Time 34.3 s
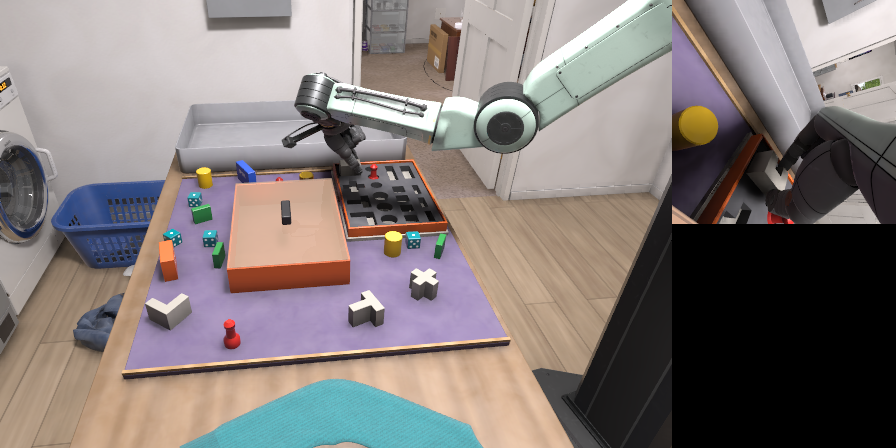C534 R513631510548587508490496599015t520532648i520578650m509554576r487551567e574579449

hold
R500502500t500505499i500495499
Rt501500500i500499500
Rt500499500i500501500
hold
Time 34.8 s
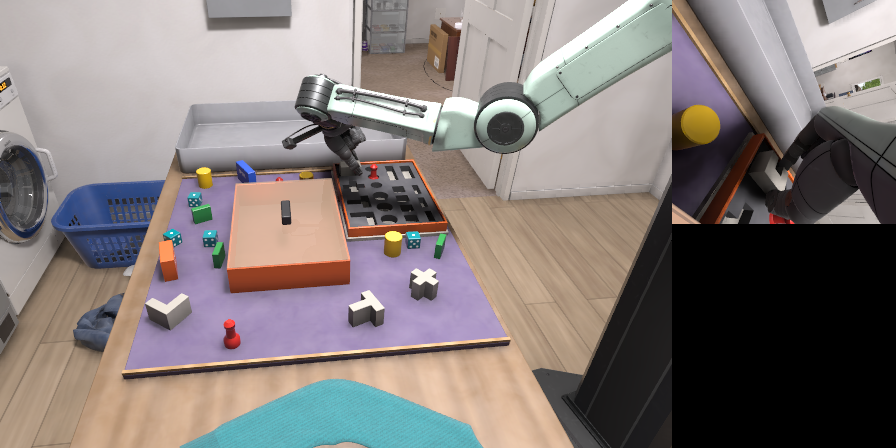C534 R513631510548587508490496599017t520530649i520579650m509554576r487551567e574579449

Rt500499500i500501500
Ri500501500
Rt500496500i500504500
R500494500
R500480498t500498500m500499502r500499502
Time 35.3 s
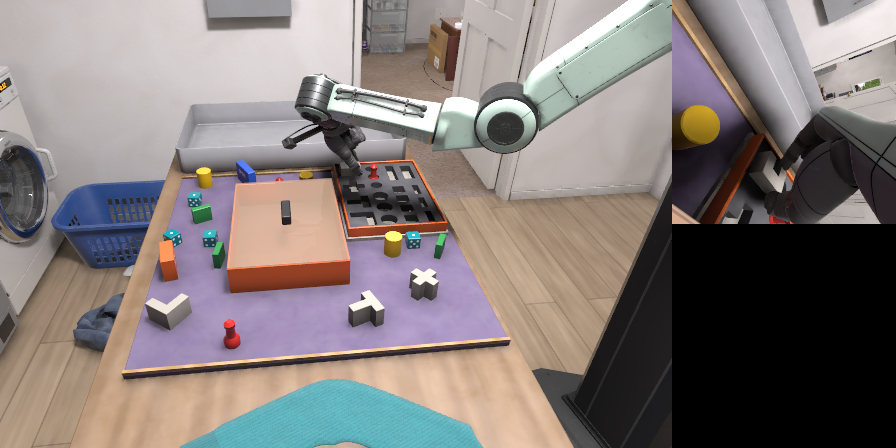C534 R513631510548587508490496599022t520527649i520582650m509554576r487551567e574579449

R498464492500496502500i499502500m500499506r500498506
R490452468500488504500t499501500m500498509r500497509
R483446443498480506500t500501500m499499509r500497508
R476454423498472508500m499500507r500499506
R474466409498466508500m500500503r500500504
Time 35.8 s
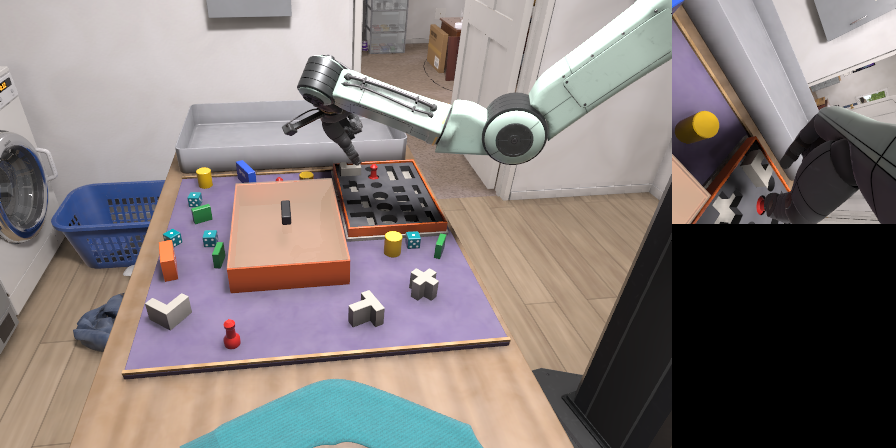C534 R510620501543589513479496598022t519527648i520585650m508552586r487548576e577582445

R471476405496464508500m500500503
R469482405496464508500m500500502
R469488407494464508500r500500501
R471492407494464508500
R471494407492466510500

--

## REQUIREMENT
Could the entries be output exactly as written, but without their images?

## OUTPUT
Time 34.3 s
C534 R513631510548587508490496599015t520532648i520578650m509554576r487551567e574579449

hold
R500502500t500505499i500495499
Rt501500500i500499500
Rt500499500i500501500
hold
Time 34.8 s
C534 R513631510548587508490496599017t520530649i520579650m509554576r487551567e574579449

Rt500499500i500501500
Ri500501500
Rt500496500i500504500
R500494500
R500480498t500498500m500499502r500499502
Time 35.3 s
C534 R513631510548587508490496599022t520527649i520582650m509554576r487551567e574579449

R498464492500496502500i499502500m500499506r500498506
R490452468500488504500t499501500m500498509r500497509
R483446443498480506500t500501500m499499509r500497508
R476454423498472508500m499500507r500499506
R474466409498466508500m500500503r500500504
Time 35.8 s
C534 R510620501543589513479496598022t519527648i520585650m508552586r487548576e577582445

R471476405496464508500m500500503
R469482405496464508500m500500502
R469488407494464508500r500500501
R471492407494464508500
R471494407492466510500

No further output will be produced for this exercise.